最根本的事實在於,作為一種專業,計程車運輸的門檻在導航系統個人化之後,已經降到太低了。當每個駕駛有個手機架、有隻智慧型手機,就可以因應絕大部分的市區路線時,專業的門檻就被瓦解。能夠保障他們的理由,剩下對基層生計者的關心與包容。

uber對法規的蔑視與挑釁態度,是這家公司的事情,不是科技運輸模式的本質:或許存在著另一間公司,有著uber的技術,卻以柔軟與公益精神的方式運營,但即使這樣的公司在未來興起,與計程車業利益衝突的問題不會改變。

我想,不只是對計程車業,在技術革新與生活型態改變中,許許多多的產業門檻下降、市場萎縮、轉行不易。面對這樣的趨勢,保護只是一時,革新補助甚至是轉業輔導機制,才是根本之道。在政府建立這一套新舊產業更替的輔佐機制之前,坐視uber的退場,不只是選票的考量,背後的判斷是符合公義的。
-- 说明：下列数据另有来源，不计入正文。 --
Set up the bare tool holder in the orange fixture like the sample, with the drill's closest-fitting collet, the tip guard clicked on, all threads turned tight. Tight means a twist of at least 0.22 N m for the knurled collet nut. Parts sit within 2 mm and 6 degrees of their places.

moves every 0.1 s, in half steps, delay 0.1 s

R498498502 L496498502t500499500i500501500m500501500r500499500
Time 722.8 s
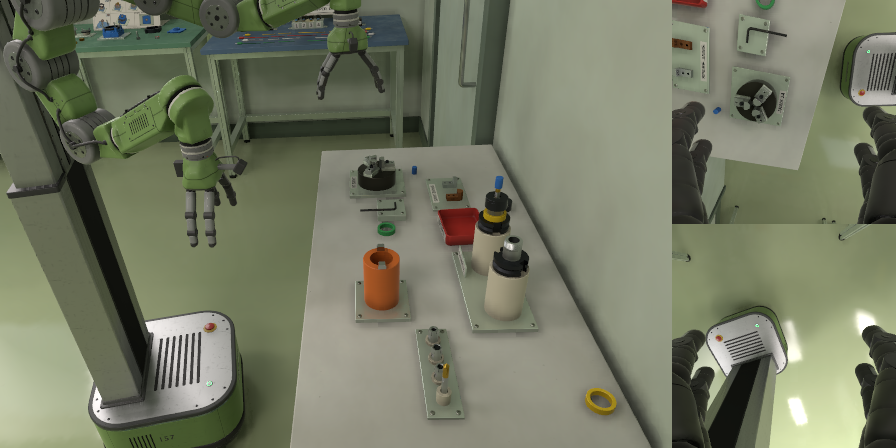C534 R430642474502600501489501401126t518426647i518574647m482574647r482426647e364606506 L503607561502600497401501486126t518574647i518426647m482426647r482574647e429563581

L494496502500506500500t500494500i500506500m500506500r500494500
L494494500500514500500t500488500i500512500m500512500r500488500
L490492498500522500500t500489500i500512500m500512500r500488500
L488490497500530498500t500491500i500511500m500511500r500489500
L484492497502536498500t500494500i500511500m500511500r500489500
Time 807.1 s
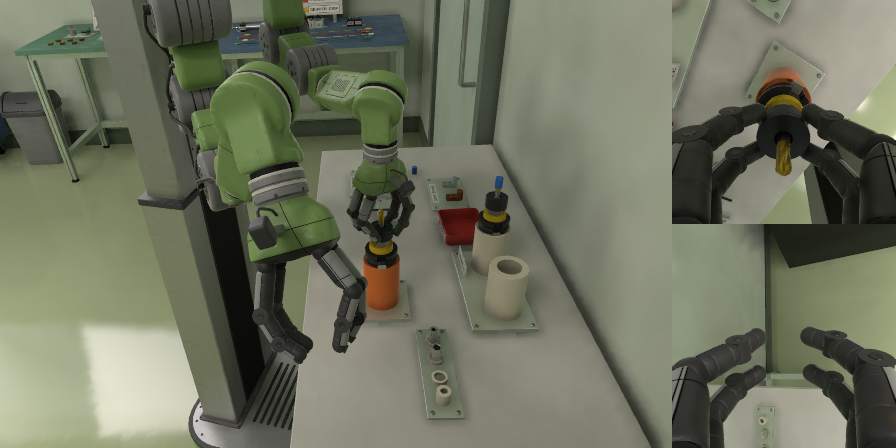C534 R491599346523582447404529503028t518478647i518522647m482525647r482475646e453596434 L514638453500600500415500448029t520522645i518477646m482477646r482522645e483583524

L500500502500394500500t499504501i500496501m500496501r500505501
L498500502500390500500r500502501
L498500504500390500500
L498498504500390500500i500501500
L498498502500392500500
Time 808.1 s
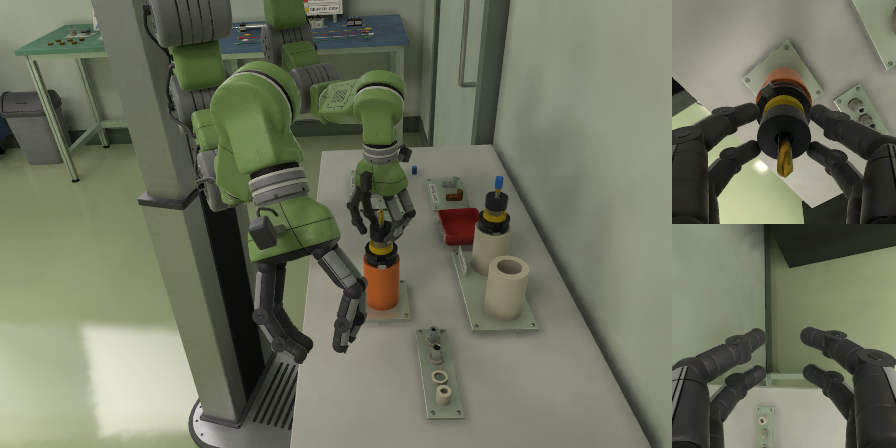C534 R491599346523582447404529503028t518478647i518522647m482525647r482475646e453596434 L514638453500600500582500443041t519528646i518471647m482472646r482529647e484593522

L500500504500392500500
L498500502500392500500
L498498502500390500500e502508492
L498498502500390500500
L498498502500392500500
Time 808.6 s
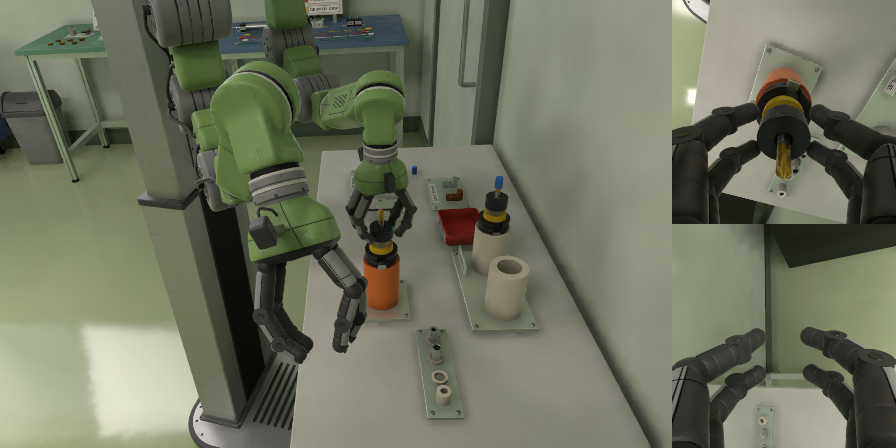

我希望一個人人都能在工作中獲得尊嚴的世界,即使這可能只是烏托邦的幻想。如果有一個產業必須仰賴他人的同情才能存續,這無可奈何,卻不是長久之計。我希望各行各業的工作者,都能獲得技術與服務的市場肯定,如果現今沒辦法做到,那就是我們的政府做得不夠。

uber死不足惜。但五年十年之後,計程車業如果還能存續,應該抱著榮譽而生,與乘客的信賴與情感回憶緊密相倚。保障弱勢不是為了延續弱勢,而是留給產業轉型充足的空間與資源,讓他們轉生茁壯起來。